Spent caustics typically have a high pH value (>12) and high sulphide concentrations (2-3% w/w), not accounting for the phenols, mercaptans, amines, or other organic compounds that are emulsified in the caustic. Spent caustic is classified as an EPA Hazardous Waste Number of DOO3, hazardous waste under the US Resource Conservation and Recovery Act (RCRA), and a Class 8 (corrosive) hazard throughout

United Nations (UN) participating countries use the UN Globally Harmonized System of Classification and Labeling of Chemicals (GHS), which is defined as substances that can cause significant harm to living tissue and/or corrode steel and aluminium upon contact. Spent caustic is also on the Right to Know Hazardous Substance List cited by the Occupational Safety and Health Administration (OSHA), American Conference of Governmental Industrial Hygienists (ACGIH), Department of Transportation (DOT), National Institute for Occupational Safety and. Health (NIOSH), The National Fire Protection Association (NFPA), and Environmental Protection Agency (EPA) – and is listed on the Special Health Hazard Substance List.

Until the 1960s, most hazardous waste was dumped in waterways, which caused pollution perilous to ecologies and drinking water.

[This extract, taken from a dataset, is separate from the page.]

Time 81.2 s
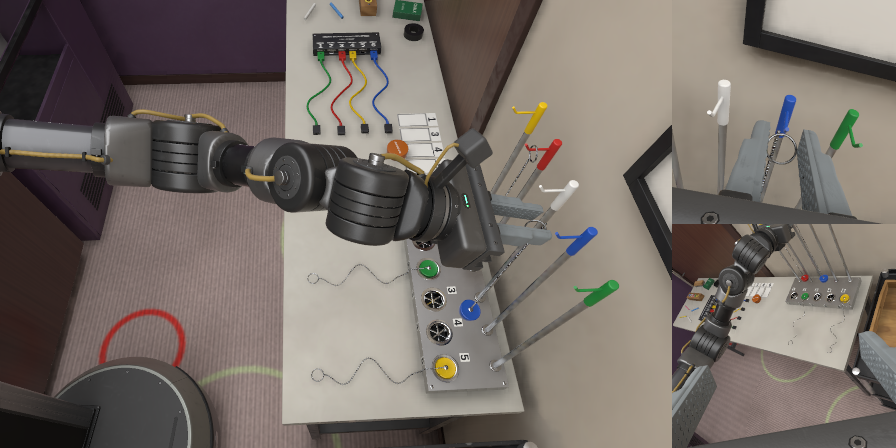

Oil companies rectified the problem by developing deep well injection sites to safely dispose of liquids deep underground beneath aquifers to trap the liquid waste under multiple impermeable layers of rock.

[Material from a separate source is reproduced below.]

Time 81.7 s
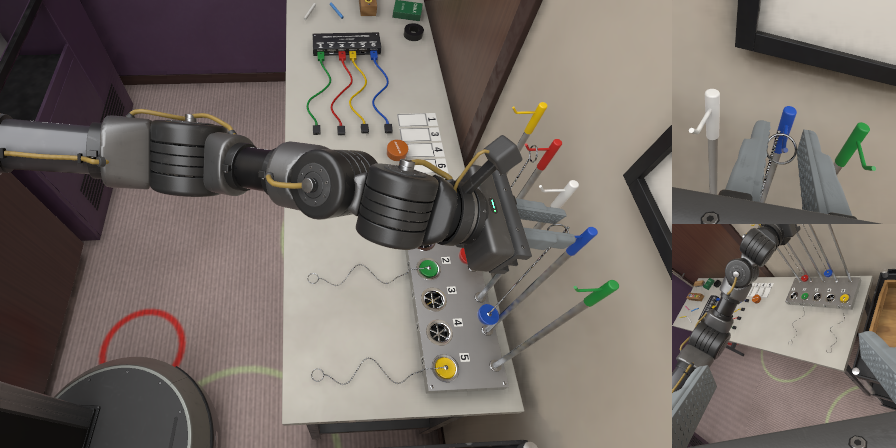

The severity of the effects of mismanaging spent caustics is well documented.
In 2006, an oil trading company produced spent caustic aboard a cargo ship that refined coker naphtha to mix with gasoline to sell as fuel in the West African market. It generated more than 500 cubic metres of toxic waste in the ship’s waste tanks. After being turned away by several countries, the company had the waste illegally dumped in Côte d’Ivoire. Shortly afterwards, tens of thousands of Ivorians suffered extreme health issues, and authorities recorded 15 deaths – all of which caught the attention of Amnesty International and Greenpeace.

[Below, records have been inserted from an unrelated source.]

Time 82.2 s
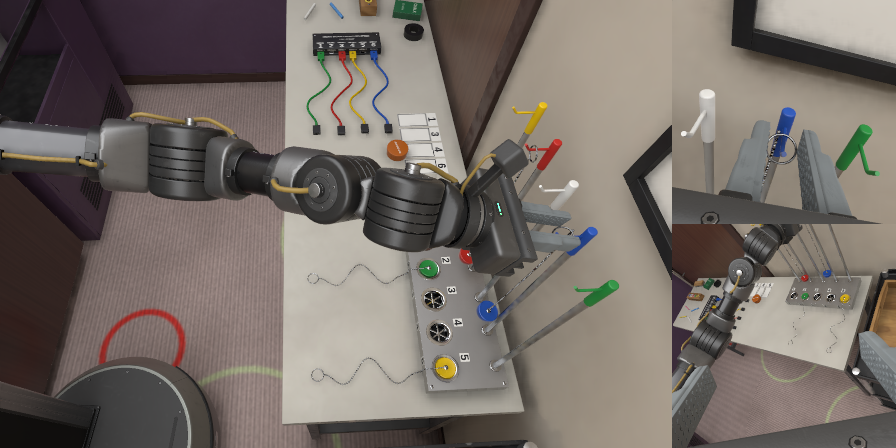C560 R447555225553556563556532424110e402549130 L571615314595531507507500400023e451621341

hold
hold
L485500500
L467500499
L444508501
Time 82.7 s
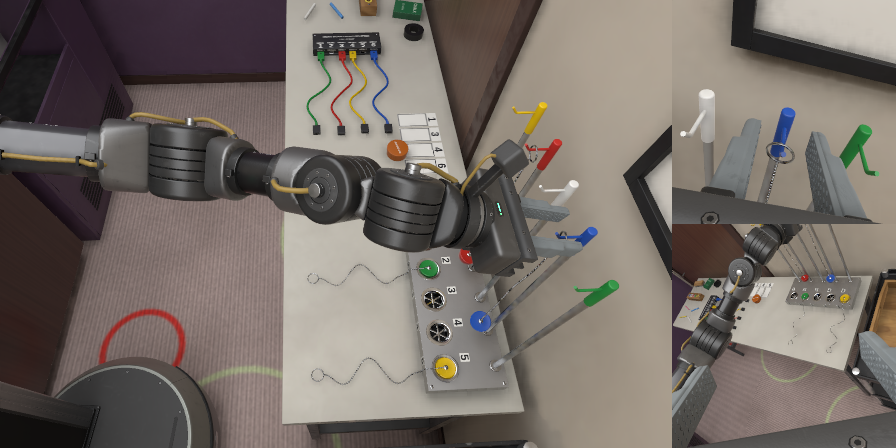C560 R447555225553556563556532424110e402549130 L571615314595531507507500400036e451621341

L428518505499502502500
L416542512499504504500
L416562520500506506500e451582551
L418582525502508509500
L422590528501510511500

In 2007, a spent caustic tank exploded in a major Midwestern US refinery. The explosion occurred while the operators were transferring spent caustic into the atmospheric-relief cone roof storage tank that had been in service since 1956. There were no injuries or fatalities, but property damage was extensive enough to interrupt the spent caustic disposal process. Unit operation was eventually restored by commissioning an alternative, inherently safe, spent caustic storage system.

Public policy solution
The OSHA, a department of the US Department of Labor, requires chemical manufacturers, distributors, or importers to provide applicable Safety Data Sheets to communicate information and risks on hazardous materials. In 1974, US refineries and petrochemical complexes were mandated to treat spent caustic to prevent adverse environmental impacts and meet environmental regulations.

The European Union (EU) developed a chemicals policy in the late 1960s that was regulated at the organisational level rather than within its 27 individual countries. The policy was overhauled in 2007 with the launch of the Registration, Evaluation, and Authorization of Chemicals (REACH), which united chemicals regulation in Europe into a single system.

Canadian provincial governments play a role in the country’s environmental regulation, with the province of Ontario leading in toxics reduction legislation. Its Toxics Reduction Strategy helps protect the health and environment by reducing toxic substances in air, land, water, and consumer products. In 2009, the Ontario Legislature passed the Toxics Reduction Act, the cornerstone of the Toxics Reduction Strategy, which requires regulated facilities to track and quantify toxic substances they produce and develop plans to reduce their use and creation.